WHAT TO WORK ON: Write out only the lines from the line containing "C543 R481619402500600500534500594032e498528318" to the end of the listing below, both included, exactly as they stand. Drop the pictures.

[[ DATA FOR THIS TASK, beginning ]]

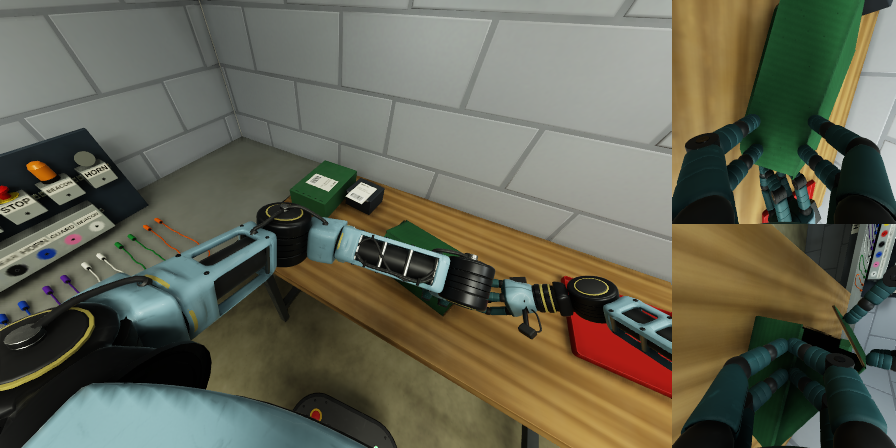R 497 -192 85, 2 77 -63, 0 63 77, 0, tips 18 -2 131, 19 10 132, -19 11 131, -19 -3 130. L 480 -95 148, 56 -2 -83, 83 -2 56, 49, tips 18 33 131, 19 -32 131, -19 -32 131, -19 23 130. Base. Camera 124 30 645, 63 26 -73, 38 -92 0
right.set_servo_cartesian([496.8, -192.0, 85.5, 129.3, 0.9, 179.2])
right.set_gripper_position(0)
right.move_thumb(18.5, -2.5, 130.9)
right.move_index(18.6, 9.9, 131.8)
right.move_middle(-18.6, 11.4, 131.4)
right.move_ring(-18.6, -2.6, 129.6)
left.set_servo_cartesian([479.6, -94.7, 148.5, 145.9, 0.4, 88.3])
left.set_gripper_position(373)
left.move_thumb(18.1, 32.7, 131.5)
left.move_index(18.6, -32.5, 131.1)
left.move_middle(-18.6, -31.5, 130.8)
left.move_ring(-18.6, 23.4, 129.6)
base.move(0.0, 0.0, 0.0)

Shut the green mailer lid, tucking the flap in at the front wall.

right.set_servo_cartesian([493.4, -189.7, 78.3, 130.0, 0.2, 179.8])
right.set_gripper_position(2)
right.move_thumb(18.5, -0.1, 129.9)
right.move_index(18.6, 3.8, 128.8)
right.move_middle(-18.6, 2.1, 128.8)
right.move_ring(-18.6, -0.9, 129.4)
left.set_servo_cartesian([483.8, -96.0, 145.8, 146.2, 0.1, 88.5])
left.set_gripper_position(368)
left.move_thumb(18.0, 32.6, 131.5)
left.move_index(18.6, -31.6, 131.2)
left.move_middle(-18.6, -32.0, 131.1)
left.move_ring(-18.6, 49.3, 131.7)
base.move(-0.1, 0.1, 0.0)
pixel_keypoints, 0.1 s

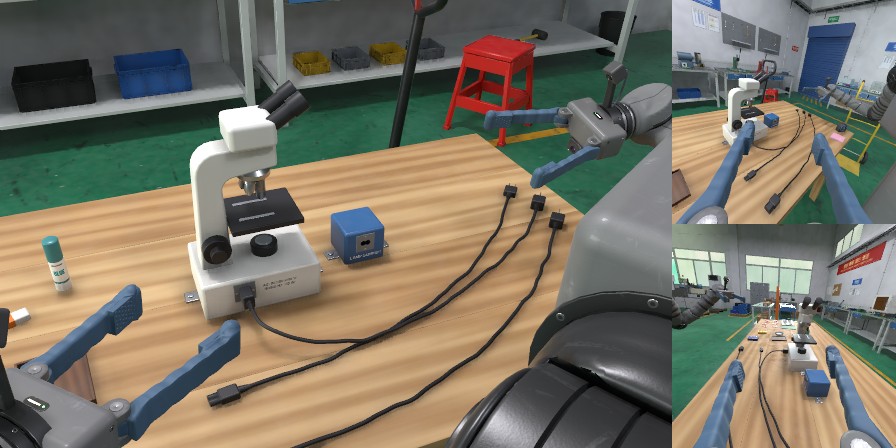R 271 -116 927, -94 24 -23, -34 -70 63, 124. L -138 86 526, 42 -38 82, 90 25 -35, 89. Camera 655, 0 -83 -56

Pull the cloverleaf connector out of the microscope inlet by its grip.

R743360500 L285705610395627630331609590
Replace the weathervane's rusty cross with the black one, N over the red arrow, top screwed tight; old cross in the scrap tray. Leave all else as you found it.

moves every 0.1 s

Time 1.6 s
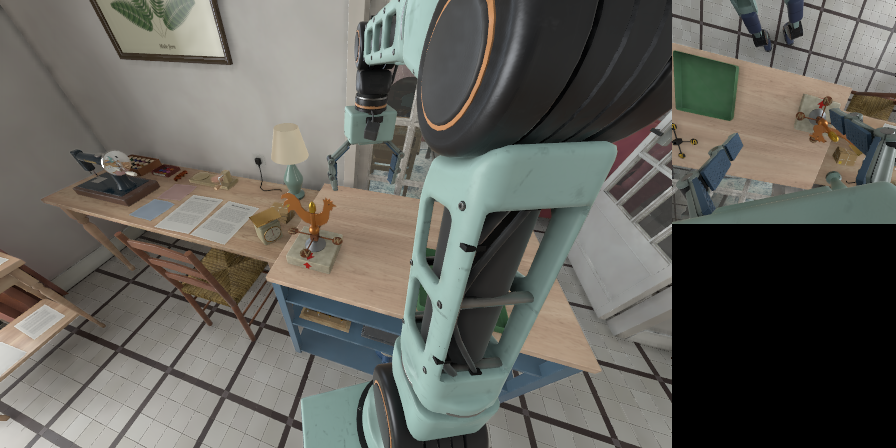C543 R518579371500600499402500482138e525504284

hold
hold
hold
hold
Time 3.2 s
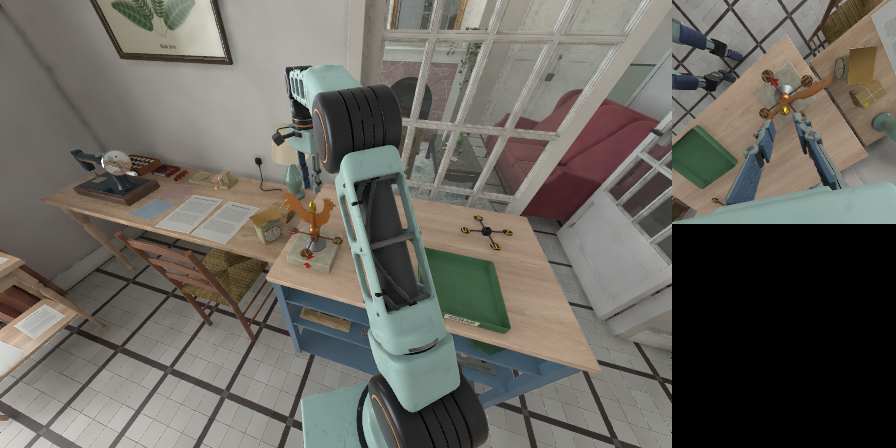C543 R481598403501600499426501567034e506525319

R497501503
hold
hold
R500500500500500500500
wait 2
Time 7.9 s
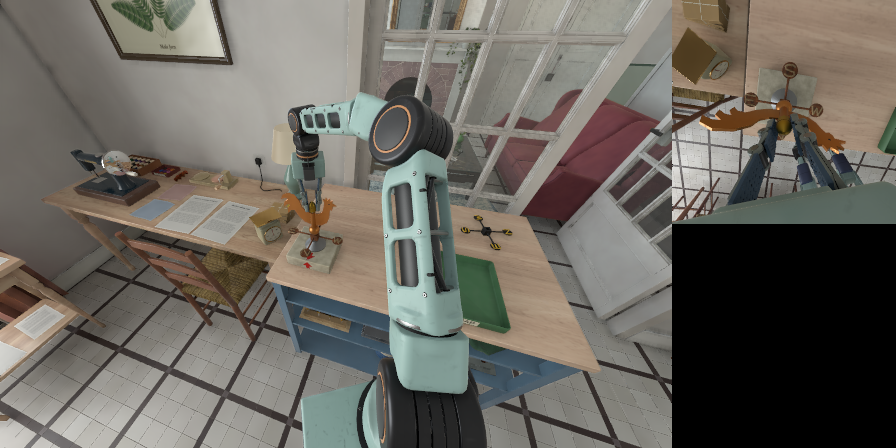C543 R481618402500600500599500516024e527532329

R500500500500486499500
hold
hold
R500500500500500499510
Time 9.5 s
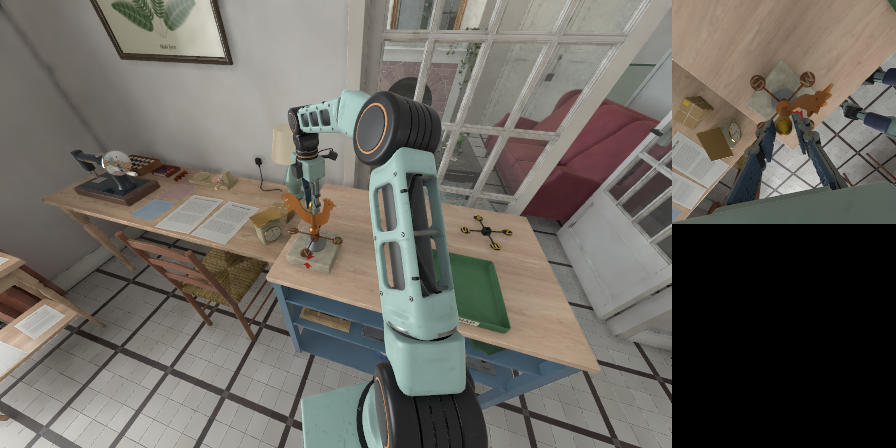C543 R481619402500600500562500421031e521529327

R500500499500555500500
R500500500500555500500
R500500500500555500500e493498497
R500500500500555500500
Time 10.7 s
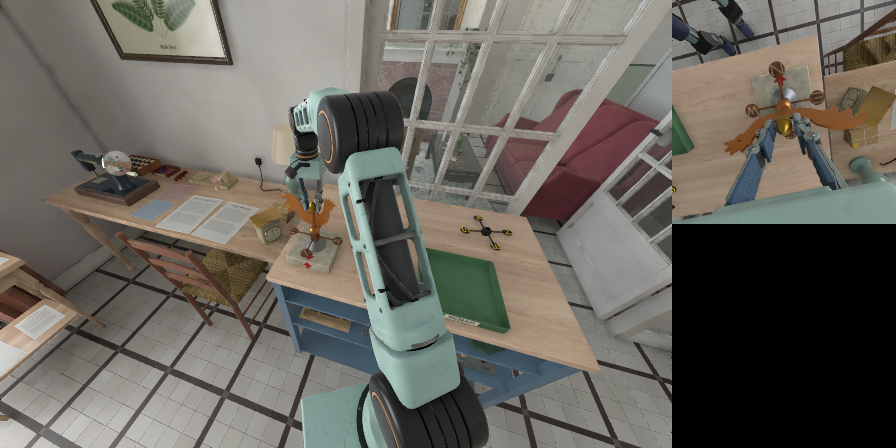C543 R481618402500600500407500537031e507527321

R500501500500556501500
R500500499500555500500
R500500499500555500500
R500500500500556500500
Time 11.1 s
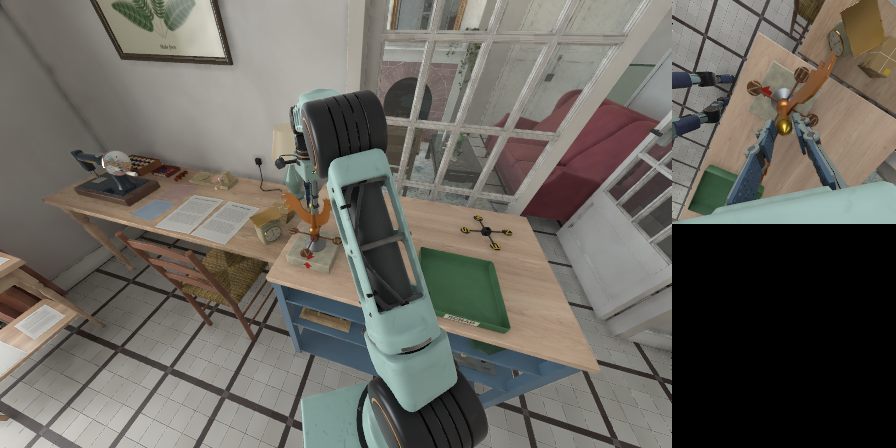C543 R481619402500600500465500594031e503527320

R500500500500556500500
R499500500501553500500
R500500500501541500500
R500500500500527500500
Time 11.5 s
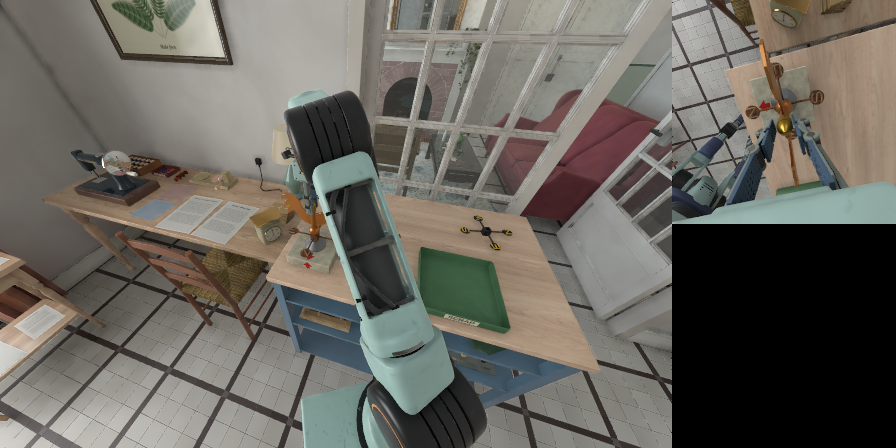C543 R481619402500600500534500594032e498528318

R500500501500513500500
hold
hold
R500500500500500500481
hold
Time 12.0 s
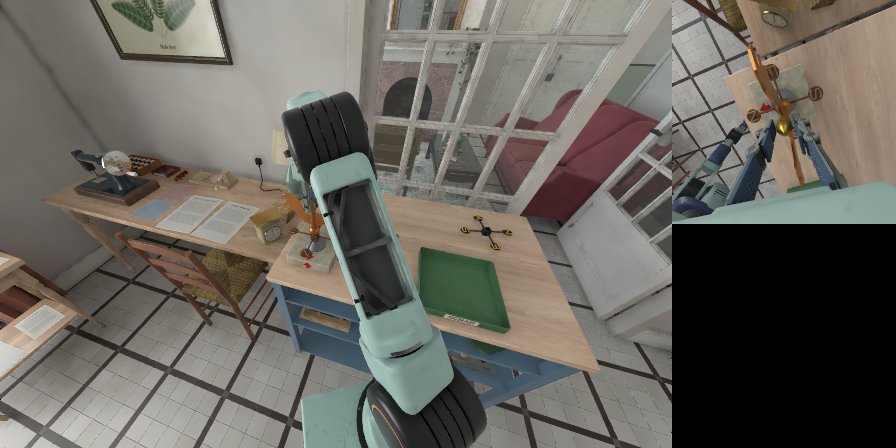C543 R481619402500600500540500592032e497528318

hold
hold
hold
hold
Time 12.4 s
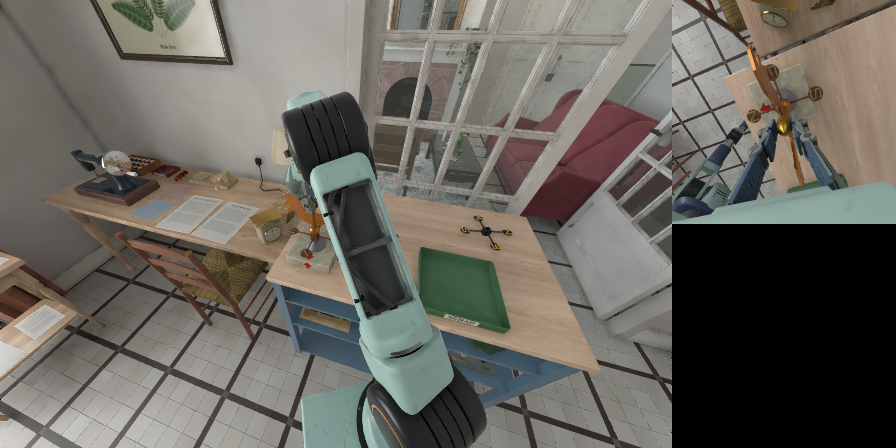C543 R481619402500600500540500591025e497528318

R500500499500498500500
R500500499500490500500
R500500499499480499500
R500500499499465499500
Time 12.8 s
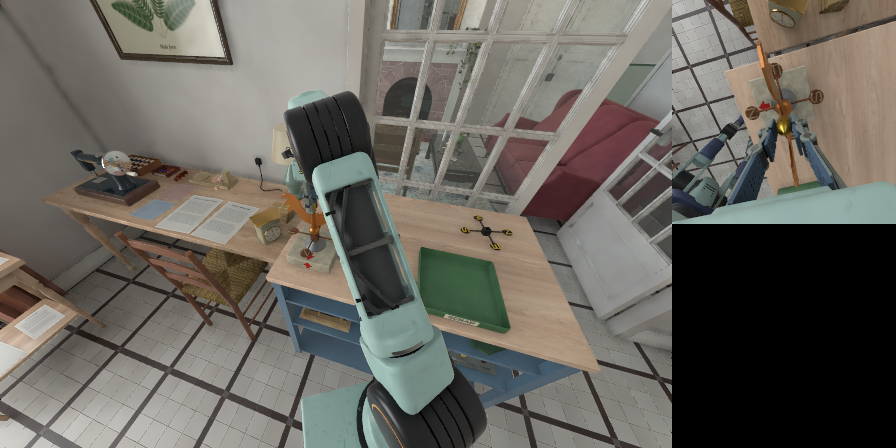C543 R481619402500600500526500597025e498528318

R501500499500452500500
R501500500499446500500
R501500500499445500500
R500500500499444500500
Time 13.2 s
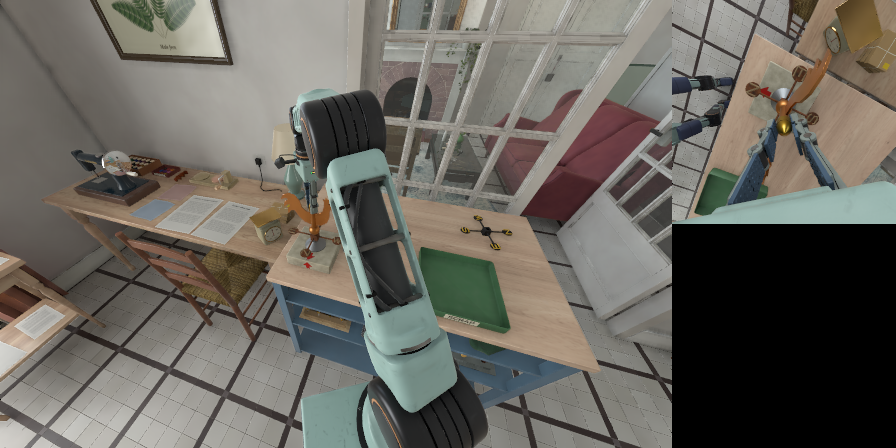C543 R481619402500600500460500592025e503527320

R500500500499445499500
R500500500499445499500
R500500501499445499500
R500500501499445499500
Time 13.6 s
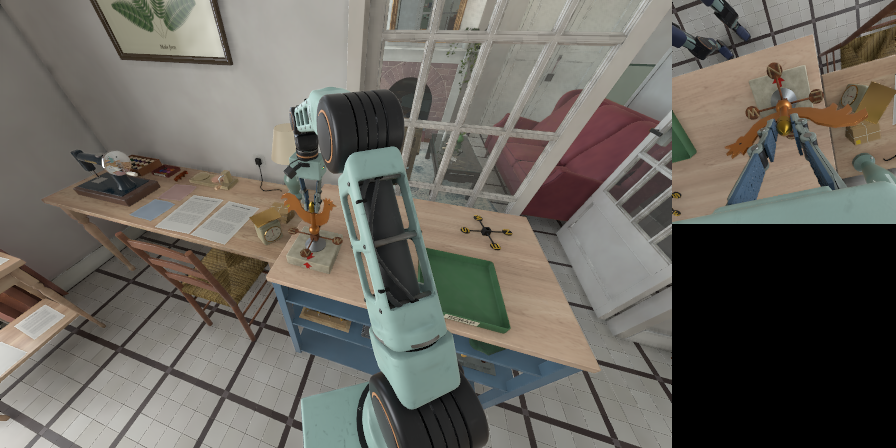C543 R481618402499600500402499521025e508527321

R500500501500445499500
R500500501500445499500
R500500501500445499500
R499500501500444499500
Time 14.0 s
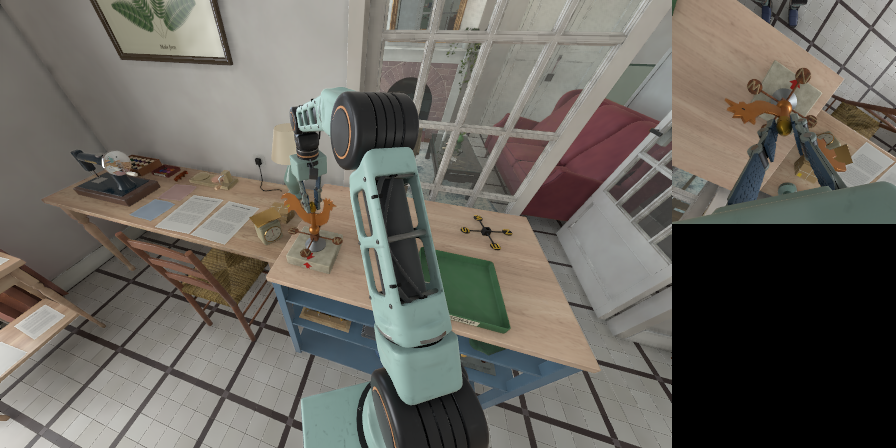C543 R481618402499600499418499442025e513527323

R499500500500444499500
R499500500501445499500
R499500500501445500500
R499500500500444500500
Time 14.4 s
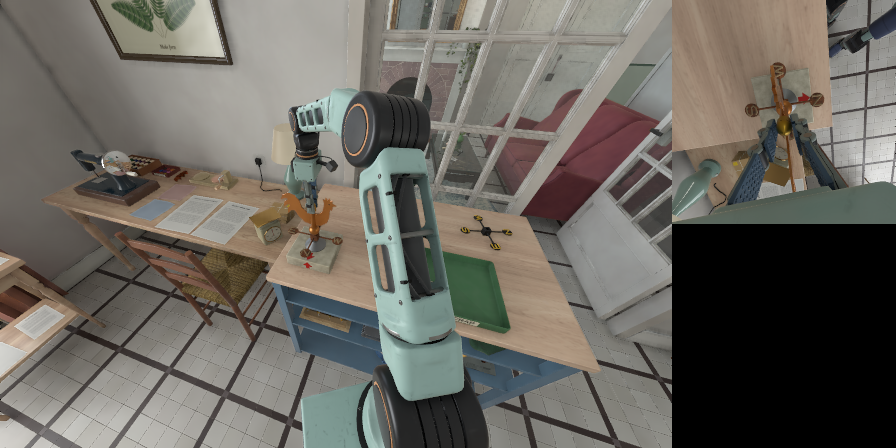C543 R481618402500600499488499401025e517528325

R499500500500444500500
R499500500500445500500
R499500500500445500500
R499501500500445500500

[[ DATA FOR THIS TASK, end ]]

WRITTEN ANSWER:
C543 R481619402500600500534500594032e498528318

R500500501500513500500
hold
hold
R500500500500500500481
hold
Time 12.0 s
C543 R481619402500600500540500592032e497528318

hold
hold
hold
hold
Time 12.4 s
C543 R481619402500600500540500591025e497528318

R500500499500498500500
R500500499500490500500
R500500499499480499500
R500500499499465499500
Time 12.8 s
C543 R481619402500600500526500597025e498528318

R501500499500452500500
R501500500499446500500
R501500500499445500500
R500500500499444500500
Time 13.2 s
C543 R481619402500600500460500592025e503527320

R500500500499445499500
R500500500499445499500
R500500501499445499500
R500500501499445499500
Time 13.6 s
C543 R481618402499600500402499521025e508527321

R500500501500445499500
R500500501500445499500
R500500501500445499500
R499500501500444499500
Time 14.0 s
C543 R481618402499600499418499442025e513527323

R499500500500444499500
R499500500501445499500
R499500500501445500500
R499500500500444500500
Time 14.4 s
C543 R481618402500600499488499401025e517528325

R499500500500444500500
R499500500500445500500
R499500500500445500500
R499501500500445500500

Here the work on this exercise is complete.